Cumulo contributi professionisti

Sono stati inseriti fra gli aventi diritto al nuovo cumulo gratuito dei contributi anche i professionisti iscritti agli ordini. Il cumulo dei contributi, lo ricordiamo prevede la possibilità di raggiungere non solo la pensione di vecchiaia, ma anche quella di anzianità, sommando i periodi di versamenti presso gestioni previdenziali diverse, effettuando un calcolo pro quota in base alle regole di ciascuna gestione.

APE

L’anticipo pensionistico APE resta invariato: destinato a lavoratori con almeno 63 anni, consiste in un anticipo sulla pensione, erogato dall’INPS ma finanziato dal sistema bancario, che viene poi restituito con rate ventennali nel momento in cui si matura l’assegno previdenziale vero e proprio. Nel caso di ristrutturazioni aziendali, il trattamento è finanziato dall’impresa, mentre ci sono una serie di casi  in cui è carico del sistema pubblico (APE sociale): disoccupati di lunga durata, lavoratori che assistono una parente con grande handicap, riduzione della capacitò lavorativa pari almeno al 74%, lavori usuranti).

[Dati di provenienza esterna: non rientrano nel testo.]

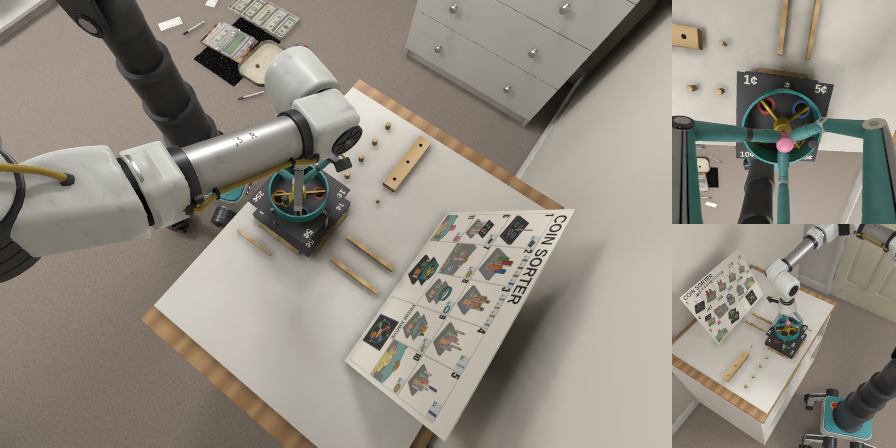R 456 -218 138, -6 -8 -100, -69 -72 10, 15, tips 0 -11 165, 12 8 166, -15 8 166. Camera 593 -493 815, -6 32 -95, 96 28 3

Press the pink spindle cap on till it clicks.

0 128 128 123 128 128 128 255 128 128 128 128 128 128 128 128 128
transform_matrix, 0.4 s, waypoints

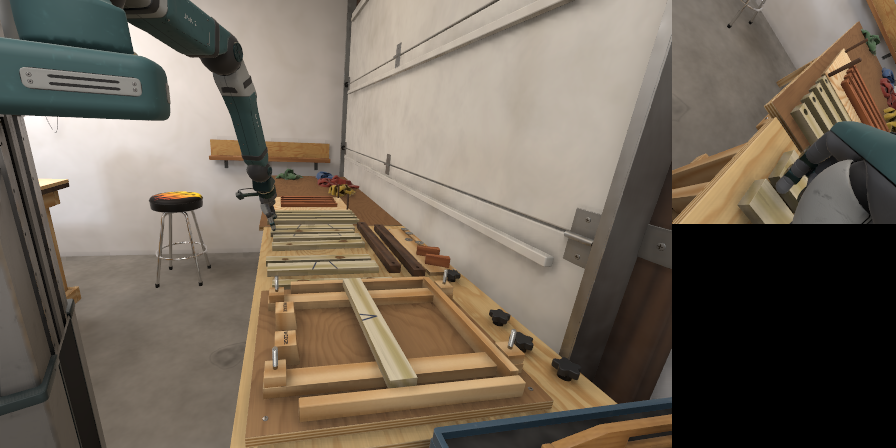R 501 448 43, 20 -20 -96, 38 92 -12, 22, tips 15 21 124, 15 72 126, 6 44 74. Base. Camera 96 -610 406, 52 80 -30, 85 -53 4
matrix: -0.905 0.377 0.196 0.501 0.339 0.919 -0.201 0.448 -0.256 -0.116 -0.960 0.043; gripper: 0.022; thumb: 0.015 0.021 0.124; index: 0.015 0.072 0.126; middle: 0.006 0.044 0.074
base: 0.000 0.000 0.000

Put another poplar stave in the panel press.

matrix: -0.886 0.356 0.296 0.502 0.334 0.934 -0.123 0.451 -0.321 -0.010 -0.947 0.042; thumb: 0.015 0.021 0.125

Sul fronte dell’APE sociale, è stata abbassata la compatibilità dell’APE con un reddito da lavoro autonomo fino a 4mila 800 euro annui (nella precedente formulazione, era prevista  la compatibilità fino a 8mila euro annui, che resta la soglia per il lavoro dipendente). Altra modifica: sia per l’anticipo pensionistico APE, sia per la RITA (rendita integrativa temporanea anticipata delle forme di previdenza complementare), è previsto che il Governo, entro il 10 settembre 2018, trasmetta una relazione dando conto dei risultati relativi alla sperimentazione per formulare proposte sull’eventuale prosecuzione.

Altre novità

Ci sono poi una serie di nuove norme per il rifinanziamento delle pensioni anticipate dei giornalisti di imprese editoriali in crisi, per le pensioni di inabilità relative ad alcune patologie. Restano sostanzialmente invariate le norme relative all’estensione della no tax area pensionati, potenziamento della 14esima mensilità, pensione anticipata lavori usuranti e precoci.